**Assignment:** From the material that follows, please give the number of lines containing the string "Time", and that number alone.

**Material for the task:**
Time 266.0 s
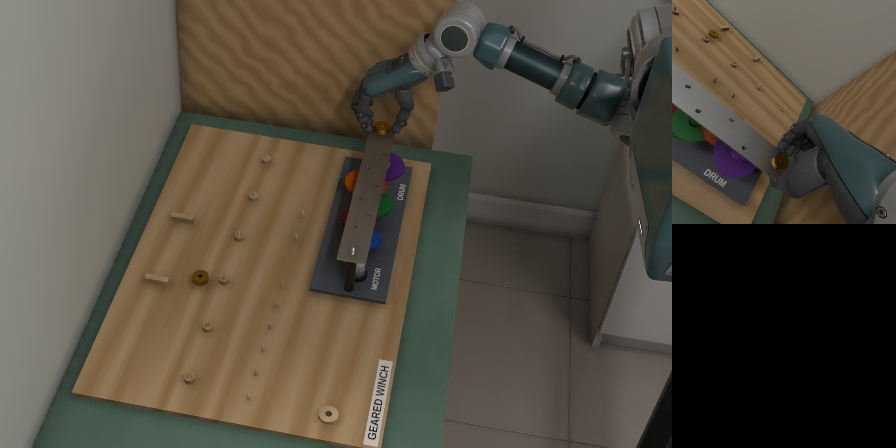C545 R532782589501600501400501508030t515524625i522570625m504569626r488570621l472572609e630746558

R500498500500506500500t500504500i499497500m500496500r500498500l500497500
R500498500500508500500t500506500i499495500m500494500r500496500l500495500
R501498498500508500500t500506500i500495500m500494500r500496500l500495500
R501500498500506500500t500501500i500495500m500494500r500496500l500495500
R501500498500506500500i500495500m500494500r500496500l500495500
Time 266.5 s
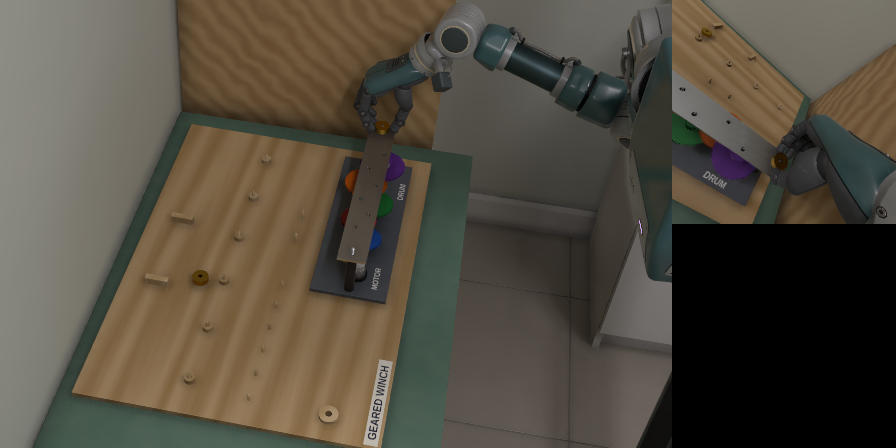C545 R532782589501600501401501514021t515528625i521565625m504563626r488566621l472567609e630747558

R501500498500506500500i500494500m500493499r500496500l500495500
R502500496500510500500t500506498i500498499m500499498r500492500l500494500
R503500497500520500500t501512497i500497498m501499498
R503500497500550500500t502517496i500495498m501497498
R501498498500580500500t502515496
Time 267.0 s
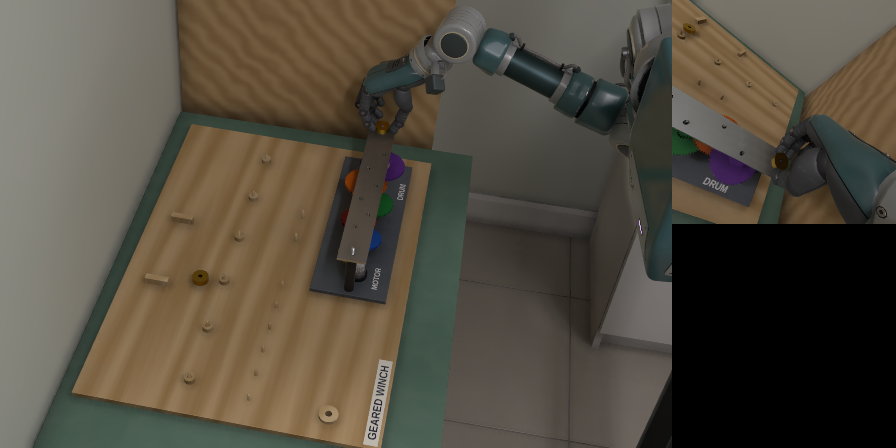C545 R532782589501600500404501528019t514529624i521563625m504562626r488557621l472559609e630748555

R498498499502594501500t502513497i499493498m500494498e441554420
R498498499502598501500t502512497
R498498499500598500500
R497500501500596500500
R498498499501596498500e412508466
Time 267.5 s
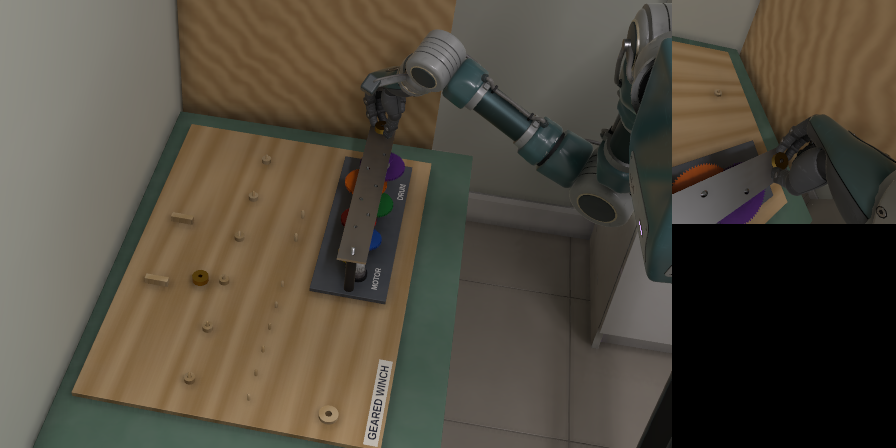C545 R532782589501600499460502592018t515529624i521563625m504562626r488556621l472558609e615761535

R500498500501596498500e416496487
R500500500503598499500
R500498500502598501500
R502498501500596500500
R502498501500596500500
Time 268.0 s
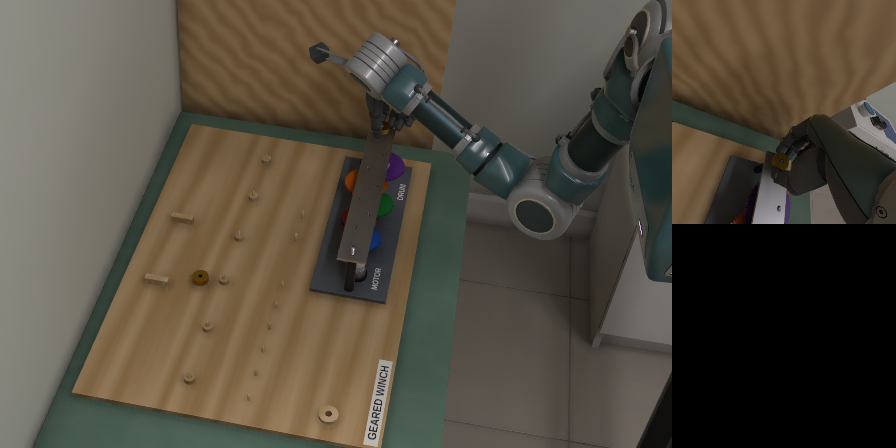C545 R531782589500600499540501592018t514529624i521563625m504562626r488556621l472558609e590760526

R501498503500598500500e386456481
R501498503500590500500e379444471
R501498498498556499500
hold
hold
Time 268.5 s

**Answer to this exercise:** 6